表5 黄花蒿精油对小鼠体重变化的结果Table 5 Results of Artemisia annua essential oil on body weight changes in mice

3 结论

采用水蒸气蒸馏法提取黄花蒿精油，产率为1.04‰。黄花蒿精油经GC-MS 分析鉴定出332 种成分，其中22 个组分含量较高，占总成分的71.09%，包括萜类、酯、醇、醛等化合物，其中主要成分为蒿酮（19.34%），（+）-α-蒎烯（6.10%）。通过对DPPH 自由基清除率、羟自由基清除率和总抗氧化性能力的测试，发现黄花蒿精油的抗氧化能力与黄花蒿精油浓度存在一定的剂量效应对应关系。随着黄花蒿精油浓度的提高，其抗氧化能力逐渐增强。当黄花蒿精油浓度为10 mg/mL 时，DPPH 自由基清除率可达到40.03%；羟基自由基清除率可达92.97%；黄花蒿精油的总抗氧化能力也随着浓度的增加而增加。黄花蒿精油对大肠杆菌和金黄色葡萄球菌具有一定的抑菌效果，且对金黄色葡萄球菌的抑菌效果优于大肠杆菌。测定黄花蒿精油的LD50为7491 mg/kg，根据急性毒性剂量分级表，证明提取的黄花蒿精油是无毒的。

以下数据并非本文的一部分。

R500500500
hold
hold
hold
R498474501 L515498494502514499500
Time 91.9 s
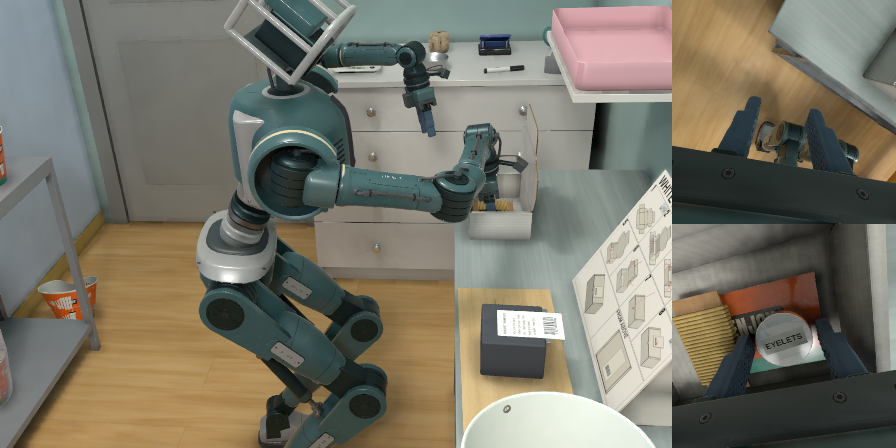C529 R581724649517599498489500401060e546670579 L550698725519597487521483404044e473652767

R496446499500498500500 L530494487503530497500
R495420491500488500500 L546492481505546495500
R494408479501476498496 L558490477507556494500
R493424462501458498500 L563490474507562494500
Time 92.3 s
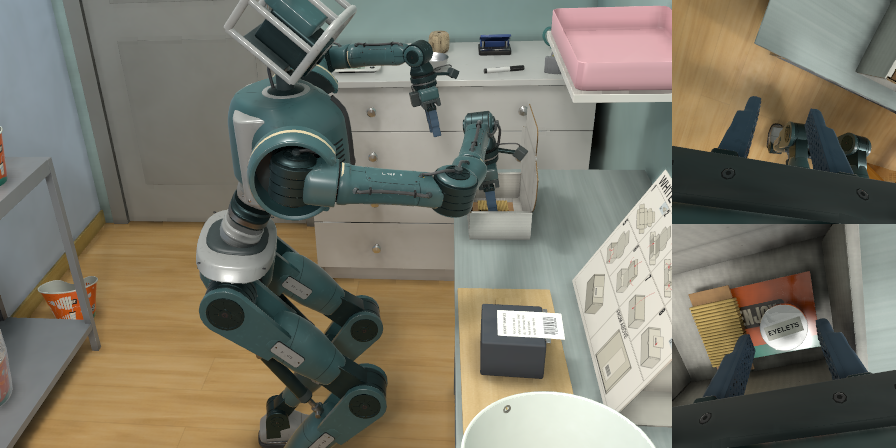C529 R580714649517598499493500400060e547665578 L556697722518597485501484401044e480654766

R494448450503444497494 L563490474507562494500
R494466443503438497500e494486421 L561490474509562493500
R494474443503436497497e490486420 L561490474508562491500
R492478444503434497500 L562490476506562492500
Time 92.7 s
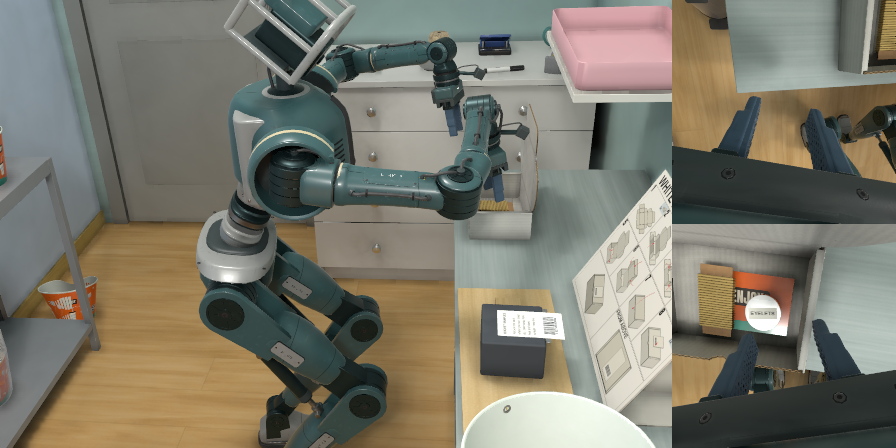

本研究对蒿属植物—黄花蒿进行了精油提取、抗氧化、抑菌、毒理学性质的分析，说明黄花蒿精油在天然抗氧化剂和抑菌剂方面极具开发价值，可为蒿属植物的开发提供一定的理论依据及技术支撑，将有助于天然生物活性化合物在食品添加剂中的应用。但本研究未对其抑菌机理进行深入研究，因此未来可在此基础上对黄花蒿精油进行进一步的研究与开发利用。